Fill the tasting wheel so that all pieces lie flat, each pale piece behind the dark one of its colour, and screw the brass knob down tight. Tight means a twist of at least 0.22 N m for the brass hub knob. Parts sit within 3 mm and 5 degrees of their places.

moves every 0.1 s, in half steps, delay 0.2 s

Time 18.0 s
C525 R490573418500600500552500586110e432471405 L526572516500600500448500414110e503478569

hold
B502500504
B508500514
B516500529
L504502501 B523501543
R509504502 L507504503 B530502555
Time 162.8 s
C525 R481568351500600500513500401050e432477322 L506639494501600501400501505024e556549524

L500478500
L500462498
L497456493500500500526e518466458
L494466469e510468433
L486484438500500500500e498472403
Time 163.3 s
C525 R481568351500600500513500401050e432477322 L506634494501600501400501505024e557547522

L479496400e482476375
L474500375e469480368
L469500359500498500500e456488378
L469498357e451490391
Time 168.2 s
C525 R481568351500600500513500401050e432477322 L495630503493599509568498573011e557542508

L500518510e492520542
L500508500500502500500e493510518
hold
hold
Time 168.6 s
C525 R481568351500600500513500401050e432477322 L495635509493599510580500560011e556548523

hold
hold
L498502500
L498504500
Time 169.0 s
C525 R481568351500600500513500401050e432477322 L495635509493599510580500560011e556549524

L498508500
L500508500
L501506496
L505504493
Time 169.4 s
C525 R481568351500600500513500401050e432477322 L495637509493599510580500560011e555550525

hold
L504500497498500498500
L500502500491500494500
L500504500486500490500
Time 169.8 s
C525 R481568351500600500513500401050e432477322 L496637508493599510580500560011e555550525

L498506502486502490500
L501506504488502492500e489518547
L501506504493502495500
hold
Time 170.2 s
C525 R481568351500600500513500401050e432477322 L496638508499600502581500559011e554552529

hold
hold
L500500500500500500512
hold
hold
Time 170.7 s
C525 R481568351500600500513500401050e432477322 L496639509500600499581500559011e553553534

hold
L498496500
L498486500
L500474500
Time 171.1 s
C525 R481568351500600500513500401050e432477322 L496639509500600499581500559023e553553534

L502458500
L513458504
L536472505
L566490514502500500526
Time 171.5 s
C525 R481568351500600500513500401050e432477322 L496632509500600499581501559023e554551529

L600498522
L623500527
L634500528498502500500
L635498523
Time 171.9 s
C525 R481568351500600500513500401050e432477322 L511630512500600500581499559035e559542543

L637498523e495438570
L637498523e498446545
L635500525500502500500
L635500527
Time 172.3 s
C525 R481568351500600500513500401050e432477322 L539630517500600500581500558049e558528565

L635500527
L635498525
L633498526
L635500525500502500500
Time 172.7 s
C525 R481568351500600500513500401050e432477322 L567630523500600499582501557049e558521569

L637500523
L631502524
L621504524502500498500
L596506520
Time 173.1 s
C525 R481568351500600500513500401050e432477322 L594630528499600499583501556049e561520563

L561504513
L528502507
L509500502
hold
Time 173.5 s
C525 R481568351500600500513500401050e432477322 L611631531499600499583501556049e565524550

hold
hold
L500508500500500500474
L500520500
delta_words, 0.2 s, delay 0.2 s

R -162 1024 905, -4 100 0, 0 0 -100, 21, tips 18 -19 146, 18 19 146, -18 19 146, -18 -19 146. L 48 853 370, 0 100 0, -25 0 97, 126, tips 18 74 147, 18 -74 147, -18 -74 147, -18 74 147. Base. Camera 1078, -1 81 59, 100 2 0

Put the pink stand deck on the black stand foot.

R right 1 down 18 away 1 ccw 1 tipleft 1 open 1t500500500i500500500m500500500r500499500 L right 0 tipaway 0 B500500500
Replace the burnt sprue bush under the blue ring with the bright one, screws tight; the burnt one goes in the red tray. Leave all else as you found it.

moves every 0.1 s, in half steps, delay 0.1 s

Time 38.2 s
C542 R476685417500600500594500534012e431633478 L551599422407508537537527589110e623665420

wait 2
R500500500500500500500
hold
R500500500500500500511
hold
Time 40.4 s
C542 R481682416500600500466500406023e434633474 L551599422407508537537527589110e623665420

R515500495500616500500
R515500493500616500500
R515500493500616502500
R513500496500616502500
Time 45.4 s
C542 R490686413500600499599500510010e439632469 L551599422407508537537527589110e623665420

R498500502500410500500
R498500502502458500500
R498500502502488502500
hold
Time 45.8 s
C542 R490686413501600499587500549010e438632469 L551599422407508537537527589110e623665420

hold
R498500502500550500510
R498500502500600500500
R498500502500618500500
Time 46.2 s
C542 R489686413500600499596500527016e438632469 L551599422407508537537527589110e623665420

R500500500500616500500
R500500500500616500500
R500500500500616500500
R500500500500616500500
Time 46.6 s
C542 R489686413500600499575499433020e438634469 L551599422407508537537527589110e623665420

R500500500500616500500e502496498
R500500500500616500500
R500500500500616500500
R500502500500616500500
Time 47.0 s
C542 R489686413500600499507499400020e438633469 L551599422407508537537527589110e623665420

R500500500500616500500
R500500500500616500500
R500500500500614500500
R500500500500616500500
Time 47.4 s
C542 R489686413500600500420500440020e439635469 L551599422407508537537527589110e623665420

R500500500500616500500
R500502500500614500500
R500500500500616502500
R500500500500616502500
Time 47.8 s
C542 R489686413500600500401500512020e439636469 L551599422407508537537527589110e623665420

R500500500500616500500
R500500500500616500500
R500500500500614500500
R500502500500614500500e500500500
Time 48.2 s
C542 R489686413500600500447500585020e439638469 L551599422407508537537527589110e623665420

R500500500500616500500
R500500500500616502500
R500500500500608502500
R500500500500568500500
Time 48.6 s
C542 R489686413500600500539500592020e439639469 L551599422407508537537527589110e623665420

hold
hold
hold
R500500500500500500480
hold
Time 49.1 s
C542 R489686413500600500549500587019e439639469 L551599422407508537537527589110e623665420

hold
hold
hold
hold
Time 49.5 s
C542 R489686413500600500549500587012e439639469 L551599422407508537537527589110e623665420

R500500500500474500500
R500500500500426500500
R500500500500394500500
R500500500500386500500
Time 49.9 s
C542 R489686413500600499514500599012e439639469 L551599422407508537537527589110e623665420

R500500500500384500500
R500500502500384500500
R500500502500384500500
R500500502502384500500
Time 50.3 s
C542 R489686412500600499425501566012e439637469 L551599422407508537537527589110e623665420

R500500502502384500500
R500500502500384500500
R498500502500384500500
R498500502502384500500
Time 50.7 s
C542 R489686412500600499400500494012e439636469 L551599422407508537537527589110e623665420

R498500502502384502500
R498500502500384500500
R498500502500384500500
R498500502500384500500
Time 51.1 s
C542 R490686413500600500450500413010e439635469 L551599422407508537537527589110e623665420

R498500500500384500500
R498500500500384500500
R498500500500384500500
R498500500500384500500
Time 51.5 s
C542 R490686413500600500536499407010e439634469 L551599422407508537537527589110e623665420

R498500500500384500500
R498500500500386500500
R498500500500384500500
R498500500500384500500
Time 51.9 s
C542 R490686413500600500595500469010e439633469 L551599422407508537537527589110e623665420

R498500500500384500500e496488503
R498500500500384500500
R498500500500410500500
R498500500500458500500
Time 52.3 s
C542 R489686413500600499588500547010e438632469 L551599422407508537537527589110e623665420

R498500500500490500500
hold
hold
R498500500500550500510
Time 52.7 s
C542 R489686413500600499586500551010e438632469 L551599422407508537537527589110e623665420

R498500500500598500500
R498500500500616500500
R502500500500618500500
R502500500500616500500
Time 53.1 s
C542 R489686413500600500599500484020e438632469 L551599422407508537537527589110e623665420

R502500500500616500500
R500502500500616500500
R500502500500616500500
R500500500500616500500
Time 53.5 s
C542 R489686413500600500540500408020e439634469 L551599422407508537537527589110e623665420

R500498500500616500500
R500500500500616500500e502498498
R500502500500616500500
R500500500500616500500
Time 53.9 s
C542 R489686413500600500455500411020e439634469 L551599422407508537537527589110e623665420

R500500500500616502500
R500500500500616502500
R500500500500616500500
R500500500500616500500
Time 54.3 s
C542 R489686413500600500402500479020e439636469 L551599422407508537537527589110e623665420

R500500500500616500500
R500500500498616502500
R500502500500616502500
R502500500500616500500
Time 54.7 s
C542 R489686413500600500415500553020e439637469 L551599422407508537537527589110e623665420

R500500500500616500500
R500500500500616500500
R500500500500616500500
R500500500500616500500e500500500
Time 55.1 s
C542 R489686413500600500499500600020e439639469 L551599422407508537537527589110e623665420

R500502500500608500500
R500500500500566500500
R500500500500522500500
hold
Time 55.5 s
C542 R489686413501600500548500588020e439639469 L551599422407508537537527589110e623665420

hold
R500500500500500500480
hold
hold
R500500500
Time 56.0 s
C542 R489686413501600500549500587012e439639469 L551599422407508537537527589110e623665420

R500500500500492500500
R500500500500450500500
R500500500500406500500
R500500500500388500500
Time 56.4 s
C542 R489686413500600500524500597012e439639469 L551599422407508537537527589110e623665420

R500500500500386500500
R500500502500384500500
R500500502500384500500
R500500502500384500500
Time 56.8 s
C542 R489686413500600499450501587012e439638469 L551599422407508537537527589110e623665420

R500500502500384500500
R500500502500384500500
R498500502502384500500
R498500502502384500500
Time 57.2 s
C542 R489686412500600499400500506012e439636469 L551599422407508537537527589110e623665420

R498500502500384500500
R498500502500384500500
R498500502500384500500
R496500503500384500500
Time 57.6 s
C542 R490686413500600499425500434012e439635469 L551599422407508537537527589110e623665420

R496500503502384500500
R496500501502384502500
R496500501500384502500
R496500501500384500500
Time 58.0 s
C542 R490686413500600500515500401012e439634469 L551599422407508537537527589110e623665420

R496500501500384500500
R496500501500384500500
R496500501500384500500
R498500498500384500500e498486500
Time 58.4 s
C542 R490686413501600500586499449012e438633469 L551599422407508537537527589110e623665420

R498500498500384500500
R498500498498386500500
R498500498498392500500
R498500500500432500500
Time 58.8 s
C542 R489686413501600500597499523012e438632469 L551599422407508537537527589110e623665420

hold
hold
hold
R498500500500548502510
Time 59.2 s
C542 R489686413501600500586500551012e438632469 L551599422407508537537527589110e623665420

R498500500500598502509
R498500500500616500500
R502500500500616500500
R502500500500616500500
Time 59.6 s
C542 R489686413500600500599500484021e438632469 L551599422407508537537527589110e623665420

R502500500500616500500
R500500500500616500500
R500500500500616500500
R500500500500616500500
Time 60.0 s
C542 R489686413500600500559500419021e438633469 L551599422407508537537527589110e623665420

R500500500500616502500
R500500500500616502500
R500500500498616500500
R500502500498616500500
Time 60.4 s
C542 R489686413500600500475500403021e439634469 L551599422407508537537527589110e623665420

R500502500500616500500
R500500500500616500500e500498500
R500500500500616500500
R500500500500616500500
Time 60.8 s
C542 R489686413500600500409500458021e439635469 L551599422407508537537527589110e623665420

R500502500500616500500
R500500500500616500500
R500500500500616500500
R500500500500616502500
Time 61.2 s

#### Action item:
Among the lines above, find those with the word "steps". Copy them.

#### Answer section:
moves every 0.1 s, in half steps, delay 0.2 s
moves every 0.1 s, in half steps, delay 0.1 s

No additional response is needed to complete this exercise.